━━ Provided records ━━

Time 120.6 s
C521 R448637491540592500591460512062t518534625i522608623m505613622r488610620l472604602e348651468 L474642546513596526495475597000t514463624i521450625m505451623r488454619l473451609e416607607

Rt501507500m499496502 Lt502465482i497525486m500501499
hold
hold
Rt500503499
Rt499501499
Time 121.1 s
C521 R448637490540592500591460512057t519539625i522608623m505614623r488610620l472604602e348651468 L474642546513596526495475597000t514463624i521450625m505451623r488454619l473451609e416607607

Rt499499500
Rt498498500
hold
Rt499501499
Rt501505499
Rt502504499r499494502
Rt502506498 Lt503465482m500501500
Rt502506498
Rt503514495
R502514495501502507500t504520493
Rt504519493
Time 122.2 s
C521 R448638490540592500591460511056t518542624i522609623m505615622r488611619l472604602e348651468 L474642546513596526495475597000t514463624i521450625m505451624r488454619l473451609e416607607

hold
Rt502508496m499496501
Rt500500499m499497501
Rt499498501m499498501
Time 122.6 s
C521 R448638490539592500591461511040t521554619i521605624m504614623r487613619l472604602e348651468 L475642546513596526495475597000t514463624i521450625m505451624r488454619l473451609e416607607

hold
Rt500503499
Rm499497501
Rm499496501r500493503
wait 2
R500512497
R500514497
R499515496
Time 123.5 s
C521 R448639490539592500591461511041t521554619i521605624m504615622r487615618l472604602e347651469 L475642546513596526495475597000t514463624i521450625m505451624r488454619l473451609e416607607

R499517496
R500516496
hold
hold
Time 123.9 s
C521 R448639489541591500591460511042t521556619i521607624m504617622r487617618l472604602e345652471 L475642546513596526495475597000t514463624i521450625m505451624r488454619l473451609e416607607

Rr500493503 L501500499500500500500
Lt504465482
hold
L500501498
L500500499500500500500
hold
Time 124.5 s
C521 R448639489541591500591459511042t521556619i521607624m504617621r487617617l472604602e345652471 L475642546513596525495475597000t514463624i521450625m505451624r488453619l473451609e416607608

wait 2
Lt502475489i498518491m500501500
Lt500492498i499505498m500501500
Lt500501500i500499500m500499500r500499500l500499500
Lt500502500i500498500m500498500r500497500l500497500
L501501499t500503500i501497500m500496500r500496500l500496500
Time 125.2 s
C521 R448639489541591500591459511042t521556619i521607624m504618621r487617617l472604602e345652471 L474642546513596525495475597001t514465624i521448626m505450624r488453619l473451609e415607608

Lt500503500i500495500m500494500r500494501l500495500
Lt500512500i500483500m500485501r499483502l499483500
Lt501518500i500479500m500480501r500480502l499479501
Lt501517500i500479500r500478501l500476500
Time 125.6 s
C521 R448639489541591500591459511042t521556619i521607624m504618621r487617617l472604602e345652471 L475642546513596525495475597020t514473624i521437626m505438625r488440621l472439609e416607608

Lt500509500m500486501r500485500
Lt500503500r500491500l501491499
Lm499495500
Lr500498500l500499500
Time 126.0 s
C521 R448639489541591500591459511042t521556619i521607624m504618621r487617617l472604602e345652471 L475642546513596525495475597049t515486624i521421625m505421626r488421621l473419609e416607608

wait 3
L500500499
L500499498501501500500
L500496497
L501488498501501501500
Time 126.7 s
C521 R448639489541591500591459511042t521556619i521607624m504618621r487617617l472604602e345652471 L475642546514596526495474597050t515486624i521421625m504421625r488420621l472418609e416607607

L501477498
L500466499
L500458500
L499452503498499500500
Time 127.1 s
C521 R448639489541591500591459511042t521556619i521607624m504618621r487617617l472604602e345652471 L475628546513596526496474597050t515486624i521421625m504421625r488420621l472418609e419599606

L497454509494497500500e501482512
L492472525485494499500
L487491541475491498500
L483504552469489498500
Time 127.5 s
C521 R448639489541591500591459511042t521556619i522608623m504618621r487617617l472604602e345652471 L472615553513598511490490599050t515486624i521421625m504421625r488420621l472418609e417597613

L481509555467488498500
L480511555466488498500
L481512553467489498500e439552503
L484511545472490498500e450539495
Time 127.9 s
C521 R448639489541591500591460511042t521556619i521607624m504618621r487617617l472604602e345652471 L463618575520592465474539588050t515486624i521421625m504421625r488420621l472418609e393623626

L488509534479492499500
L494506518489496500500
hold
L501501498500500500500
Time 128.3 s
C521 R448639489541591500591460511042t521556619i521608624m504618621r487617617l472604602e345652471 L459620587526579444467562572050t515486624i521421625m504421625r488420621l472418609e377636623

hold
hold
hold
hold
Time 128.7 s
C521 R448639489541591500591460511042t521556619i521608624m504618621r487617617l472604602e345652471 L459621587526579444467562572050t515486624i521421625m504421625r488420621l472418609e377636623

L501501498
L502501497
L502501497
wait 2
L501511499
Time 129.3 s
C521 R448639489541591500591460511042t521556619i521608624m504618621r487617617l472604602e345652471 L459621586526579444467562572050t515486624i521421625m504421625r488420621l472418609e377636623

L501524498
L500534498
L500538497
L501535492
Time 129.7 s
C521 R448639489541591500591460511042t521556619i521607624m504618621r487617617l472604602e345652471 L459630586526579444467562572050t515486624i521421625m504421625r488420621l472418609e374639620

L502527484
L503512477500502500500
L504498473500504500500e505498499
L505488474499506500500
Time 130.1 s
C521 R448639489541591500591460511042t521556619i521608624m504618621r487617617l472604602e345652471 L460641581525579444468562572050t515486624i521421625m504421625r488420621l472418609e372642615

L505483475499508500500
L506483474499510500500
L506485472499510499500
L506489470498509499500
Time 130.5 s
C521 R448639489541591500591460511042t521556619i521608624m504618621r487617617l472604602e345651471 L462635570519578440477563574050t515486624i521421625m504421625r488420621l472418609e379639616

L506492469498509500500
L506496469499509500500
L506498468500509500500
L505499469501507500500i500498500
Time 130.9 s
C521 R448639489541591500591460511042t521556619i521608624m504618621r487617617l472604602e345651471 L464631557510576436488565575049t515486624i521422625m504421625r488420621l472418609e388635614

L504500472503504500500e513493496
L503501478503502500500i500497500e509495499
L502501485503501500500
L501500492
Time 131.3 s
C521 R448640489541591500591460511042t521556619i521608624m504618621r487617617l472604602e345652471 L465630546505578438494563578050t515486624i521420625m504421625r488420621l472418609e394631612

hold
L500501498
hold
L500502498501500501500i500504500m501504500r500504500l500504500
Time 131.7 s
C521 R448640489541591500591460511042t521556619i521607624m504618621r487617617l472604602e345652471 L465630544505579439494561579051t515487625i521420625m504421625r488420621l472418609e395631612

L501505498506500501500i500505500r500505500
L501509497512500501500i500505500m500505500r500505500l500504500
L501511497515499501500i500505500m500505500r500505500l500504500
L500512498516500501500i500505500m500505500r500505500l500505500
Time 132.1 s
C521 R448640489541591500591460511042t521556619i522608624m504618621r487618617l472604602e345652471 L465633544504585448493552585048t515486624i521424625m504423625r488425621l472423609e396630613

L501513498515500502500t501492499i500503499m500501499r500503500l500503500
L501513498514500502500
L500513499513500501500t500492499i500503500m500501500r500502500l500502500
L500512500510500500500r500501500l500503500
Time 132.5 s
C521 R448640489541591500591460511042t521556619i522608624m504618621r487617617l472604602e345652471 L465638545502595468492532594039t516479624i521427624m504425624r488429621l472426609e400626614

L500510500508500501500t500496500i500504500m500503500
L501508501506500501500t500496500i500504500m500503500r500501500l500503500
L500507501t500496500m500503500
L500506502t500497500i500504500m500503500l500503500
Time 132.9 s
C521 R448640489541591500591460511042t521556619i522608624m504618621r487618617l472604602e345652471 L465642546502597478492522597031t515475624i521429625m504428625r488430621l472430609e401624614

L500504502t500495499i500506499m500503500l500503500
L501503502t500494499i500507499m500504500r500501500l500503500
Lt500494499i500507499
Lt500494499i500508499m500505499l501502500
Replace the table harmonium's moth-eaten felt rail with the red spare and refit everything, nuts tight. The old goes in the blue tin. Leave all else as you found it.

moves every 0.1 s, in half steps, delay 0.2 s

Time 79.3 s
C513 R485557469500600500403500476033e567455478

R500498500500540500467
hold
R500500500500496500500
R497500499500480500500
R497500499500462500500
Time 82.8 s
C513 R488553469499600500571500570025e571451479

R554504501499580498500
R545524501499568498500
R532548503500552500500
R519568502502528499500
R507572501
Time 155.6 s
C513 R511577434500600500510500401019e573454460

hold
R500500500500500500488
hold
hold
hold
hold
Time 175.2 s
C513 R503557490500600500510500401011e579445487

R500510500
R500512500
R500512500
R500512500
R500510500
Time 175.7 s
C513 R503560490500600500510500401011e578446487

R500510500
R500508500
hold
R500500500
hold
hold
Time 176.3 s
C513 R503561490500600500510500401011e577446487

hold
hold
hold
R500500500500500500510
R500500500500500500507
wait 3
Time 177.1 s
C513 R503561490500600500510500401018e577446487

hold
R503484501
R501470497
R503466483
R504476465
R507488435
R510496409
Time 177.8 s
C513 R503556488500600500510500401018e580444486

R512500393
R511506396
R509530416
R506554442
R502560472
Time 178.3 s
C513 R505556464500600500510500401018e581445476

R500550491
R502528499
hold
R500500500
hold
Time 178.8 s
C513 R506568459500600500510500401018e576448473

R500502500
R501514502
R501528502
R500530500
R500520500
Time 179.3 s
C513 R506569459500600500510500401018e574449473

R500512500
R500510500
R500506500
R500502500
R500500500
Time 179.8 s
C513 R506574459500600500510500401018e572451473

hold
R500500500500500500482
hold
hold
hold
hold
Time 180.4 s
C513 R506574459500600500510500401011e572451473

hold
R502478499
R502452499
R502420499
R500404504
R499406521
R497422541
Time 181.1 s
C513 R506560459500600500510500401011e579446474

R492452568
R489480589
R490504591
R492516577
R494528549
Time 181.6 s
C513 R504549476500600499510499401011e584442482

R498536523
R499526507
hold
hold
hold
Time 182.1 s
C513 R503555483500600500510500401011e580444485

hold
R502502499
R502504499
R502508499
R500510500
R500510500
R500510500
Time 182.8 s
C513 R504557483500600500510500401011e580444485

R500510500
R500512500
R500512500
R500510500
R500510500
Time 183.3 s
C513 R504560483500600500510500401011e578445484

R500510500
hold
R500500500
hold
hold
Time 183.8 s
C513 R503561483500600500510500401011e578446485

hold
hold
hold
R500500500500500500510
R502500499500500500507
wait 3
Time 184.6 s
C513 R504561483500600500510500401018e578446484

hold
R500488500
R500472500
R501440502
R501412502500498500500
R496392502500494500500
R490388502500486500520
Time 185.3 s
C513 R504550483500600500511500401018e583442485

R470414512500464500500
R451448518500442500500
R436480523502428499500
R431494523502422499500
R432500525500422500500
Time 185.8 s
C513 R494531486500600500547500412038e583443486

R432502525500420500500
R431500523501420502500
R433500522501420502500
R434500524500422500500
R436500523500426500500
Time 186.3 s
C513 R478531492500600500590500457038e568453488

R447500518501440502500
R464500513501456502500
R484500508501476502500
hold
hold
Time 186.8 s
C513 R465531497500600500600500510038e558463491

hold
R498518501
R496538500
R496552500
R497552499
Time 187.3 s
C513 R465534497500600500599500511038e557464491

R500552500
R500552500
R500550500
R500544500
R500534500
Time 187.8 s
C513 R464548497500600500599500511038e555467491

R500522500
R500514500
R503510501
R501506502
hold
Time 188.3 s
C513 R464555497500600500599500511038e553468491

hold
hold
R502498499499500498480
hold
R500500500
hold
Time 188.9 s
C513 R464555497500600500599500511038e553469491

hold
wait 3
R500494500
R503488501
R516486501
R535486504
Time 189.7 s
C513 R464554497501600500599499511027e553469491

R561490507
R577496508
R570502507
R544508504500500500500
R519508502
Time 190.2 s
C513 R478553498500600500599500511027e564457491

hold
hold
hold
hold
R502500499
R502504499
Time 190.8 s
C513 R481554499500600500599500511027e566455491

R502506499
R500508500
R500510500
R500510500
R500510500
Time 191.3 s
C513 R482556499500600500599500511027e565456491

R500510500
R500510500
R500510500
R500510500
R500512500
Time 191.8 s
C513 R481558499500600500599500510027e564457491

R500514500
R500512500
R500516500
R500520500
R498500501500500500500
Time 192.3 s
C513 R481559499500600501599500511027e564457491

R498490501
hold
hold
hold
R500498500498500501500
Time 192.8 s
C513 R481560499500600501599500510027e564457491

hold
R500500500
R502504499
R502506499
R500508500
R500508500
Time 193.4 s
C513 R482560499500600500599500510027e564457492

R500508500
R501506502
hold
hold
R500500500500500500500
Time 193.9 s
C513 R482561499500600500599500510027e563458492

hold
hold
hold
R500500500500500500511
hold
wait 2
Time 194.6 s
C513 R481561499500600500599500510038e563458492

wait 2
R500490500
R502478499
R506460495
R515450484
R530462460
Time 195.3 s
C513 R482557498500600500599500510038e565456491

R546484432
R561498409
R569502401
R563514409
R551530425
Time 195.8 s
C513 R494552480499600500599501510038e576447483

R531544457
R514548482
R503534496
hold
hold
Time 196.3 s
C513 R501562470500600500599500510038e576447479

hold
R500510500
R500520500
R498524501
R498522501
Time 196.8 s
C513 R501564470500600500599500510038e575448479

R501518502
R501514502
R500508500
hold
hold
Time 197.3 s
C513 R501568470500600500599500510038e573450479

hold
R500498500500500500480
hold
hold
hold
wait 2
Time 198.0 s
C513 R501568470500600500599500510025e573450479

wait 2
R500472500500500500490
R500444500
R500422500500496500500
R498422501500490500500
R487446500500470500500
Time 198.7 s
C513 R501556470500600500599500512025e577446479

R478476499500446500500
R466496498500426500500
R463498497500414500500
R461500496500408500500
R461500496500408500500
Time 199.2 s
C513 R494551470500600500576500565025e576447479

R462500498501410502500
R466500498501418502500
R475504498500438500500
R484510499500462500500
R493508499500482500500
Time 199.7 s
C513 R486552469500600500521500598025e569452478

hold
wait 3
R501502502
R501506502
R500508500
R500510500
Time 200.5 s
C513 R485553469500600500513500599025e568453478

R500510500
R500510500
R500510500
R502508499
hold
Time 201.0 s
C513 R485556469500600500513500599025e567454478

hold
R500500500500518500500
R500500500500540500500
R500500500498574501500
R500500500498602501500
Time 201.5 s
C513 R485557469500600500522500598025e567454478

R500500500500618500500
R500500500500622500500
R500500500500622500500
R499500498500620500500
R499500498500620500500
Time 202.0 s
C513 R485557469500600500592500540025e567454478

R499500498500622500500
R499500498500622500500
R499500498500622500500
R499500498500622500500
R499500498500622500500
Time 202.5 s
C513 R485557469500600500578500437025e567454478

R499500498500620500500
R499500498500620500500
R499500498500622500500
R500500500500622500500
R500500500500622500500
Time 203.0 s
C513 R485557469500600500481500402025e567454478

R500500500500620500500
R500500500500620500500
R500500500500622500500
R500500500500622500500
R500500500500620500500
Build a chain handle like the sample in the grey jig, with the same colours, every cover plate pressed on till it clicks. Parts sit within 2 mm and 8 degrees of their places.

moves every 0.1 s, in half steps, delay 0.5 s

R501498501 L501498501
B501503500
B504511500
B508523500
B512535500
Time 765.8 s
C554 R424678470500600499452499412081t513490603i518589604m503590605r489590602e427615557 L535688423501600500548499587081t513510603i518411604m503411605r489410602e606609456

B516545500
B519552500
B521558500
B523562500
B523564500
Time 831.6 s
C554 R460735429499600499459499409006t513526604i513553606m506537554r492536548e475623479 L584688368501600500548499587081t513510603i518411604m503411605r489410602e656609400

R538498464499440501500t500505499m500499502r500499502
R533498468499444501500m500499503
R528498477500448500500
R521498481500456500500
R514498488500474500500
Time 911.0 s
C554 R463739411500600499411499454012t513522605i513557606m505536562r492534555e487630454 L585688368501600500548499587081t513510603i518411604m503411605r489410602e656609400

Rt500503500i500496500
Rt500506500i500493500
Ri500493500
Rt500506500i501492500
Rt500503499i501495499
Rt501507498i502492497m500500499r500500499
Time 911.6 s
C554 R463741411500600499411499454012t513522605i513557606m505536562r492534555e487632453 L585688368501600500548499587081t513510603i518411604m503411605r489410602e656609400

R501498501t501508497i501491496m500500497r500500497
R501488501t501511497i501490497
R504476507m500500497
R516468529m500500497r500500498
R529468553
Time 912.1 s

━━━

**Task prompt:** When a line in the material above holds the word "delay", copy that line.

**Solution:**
moves every 0.1 s, in half steps, delay 0.2 s
moves every 0.1 s, in half steps, delay 0.5 s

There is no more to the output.